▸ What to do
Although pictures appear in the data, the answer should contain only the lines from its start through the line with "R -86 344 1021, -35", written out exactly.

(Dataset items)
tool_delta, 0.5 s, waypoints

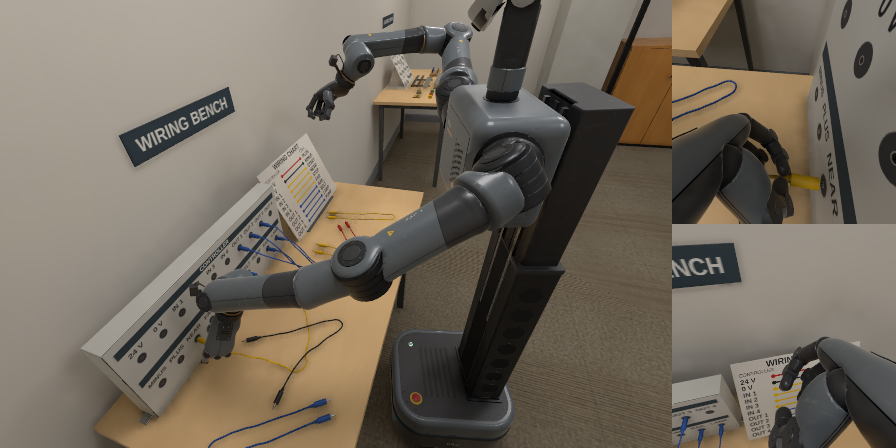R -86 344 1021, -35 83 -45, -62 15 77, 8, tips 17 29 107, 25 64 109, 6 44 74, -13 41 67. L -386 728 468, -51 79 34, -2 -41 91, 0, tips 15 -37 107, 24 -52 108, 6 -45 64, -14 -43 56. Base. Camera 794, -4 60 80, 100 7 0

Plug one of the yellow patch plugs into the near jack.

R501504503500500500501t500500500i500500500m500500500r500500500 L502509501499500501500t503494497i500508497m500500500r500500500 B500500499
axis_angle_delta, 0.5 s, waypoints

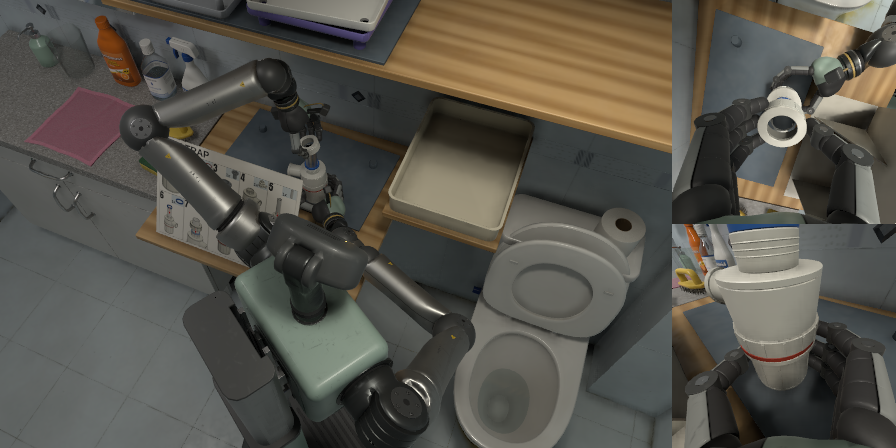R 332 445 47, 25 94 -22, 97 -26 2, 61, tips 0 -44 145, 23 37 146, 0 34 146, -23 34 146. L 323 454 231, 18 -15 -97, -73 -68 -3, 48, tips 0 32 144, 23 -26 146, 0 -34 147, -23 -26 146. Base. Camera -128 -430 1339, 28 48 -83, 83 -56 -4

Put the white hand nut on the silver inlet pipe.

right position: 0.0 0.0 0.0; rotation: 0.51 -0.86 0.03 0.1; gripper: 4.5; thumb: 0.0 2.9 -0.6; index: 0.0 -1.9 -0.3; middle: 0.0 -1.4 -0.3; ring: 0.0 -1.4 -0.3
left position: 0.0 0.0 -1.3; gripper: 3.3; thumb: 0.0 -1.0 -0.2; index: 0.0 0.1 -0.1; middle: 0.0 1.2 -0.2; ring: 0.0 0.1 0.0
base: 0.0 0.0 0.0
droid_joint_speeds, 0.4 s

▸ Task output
tool_delta, 0.5 s, waypoints

R -86 344 1021, -35 83 -45, -62 15 77, 8, tips 17 29 107, 25 64 109, 6 44 74, -13 41 67. L -386 728 468, -51 79 34, -2 -41 91, 0, tips 15 -37 107, 24 -52 108, 6 -45 64, -14 -43 56. Base. Camera 794, -4 60 80, 100 7 0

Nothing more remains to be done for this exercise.